Growing opposition to the Iranian capitalist rulers’ enforcement of restrictive dress codes for women has led to protests across the country, with women photographing themselves taking off their chador, or veil, in public. The press in the U.S. — from the left to right of bourgeois politics — have systematically pushed the false idea that the regime’s reactionary policies in Iran are the result of the massive popular uprising in 1979 that overthrew the dictatorial rule of the U.S.-backed shah, rather than a counterrevolutionary reversal.
Women’s rights widely expanded as part of that revolutionary upsurge. These gains were then attacked and restricted as the clerical regime pushed workers back and consolidated its counterrevolutionary rule in the early 1980s.
In response to growing opposition to their strictures on women, Brig. Gen. Hussein Rahimi, commander of Tehran’s police, announced Dec. 27 the city’s morality police would no longer automatically imprison women who refused to wear the hijab. They would be pushed to undergo “counseling.”
Since then press reports say dozens of women have defied authorities around the country by removing their hijabs in public. The protests came as working-class mobilizations broke out across the country against the regime’s wars in Syria, Iraq and Yemen and their effects on working people.
A Feb. 4 New York Times article headlined “Compulsory Veils? Half of Iranians Say No to Pillar of Revolution,” claimed that “the law regarding the scarf has been enforced since the 1979 Islamic Revolution.”
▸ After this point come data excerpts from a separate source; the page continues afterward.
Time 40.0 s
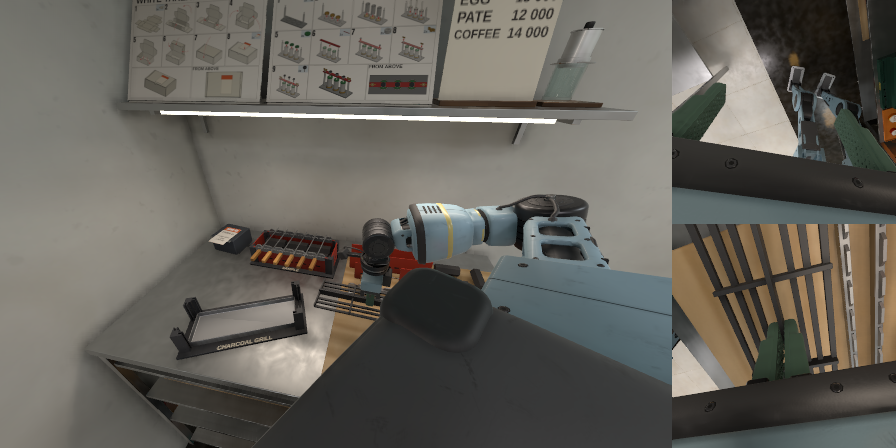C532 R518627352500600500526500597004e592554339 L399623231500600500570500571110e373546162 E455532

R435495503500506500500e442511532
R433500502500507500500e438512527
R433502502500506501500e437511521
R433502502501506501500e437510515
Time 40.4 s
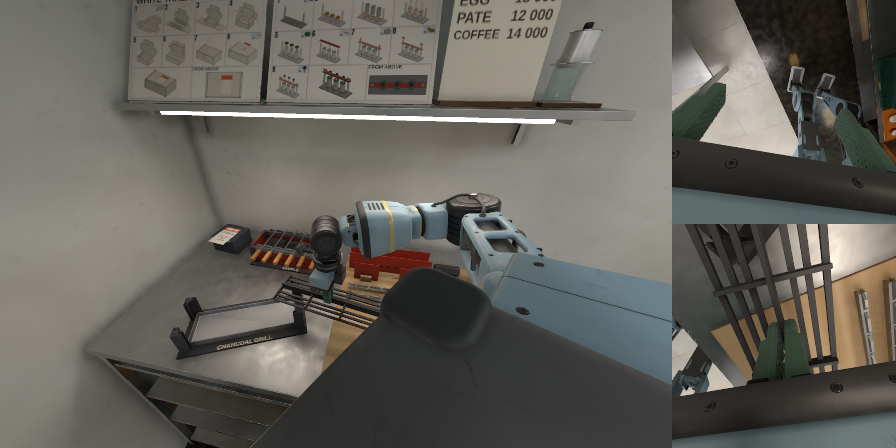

This is a lie. The mass revolutionary upsurge in 1979 was led by millions of working people, men and women, with or without hijabs. They fought for workers control in the factories, joined peasant struggles for land and demonstrated outside the U.S. Embassy.
The revolution opened political space to press forward the fight for women’s participation in all aspects of social and political life. Women stood for office in the shoras — factory committees — that fought to expand workers control of production. They demanded military training and to be able to participate in the war against the U.S.-backed Iraqi invasion of Iran in 1980.
When Ayatollah Ruhollah Khomeini announced March 7, 1979, that women government workers must “be clothed according to Islamic standards,” and wear the veil at work, the following day the world’s largest International Women’s Day march that year took place in Tehran. Thousands of high school students went on strike. When rightist thugs attacked some demonstrators, larger protest actions were organized, joined by many women wearing veils. On March 12, some 15,000 people marched in Tehran demanding, “To deny women freedom is to deny freedom to the rest of society.”
In the face of these mobilizations, Khomeini denounced the thug assaults on the women’s rights protests and backed down from his pronouncement.
The Iranian rulers weren’t successful in making their anti-women restrictions law until 1983, as the counterrevolution was consolidated. It was part of moves to stifle efforts by workers to organize independently of the bosses, prevent them from making encroachments on capitalist rule and pushing back gains made in 1979. They used gangs of thugs to break up workers’ organizations and protests, and imprisoned and executed political opponents. As part of this counterrevolution they organized “anti-vice” goon squads to confront women on the streets and compel them to wear the hijab.
But Iran’s capitalist rulers were never able to impose the kind of suffocating conditions on women that the Taliban inflicts in Afghanistan. Or that the Wahhabi monarchs imposed in Saudi Arabia — which they are now taking steps to loosen as they seek to modernize to better confront challenges from Tehran.
The widespread working-class discontent across Iran is fueled by political questions, especially the mounting toll of the Iranian rulers’ military efforts to expand their counterrevolutionary reach in the Mideast. As the rulers’ political and moral crisis unfolds the fight for women’s rights will be an important part of the struggle to forge the unity workers need to advance their interests.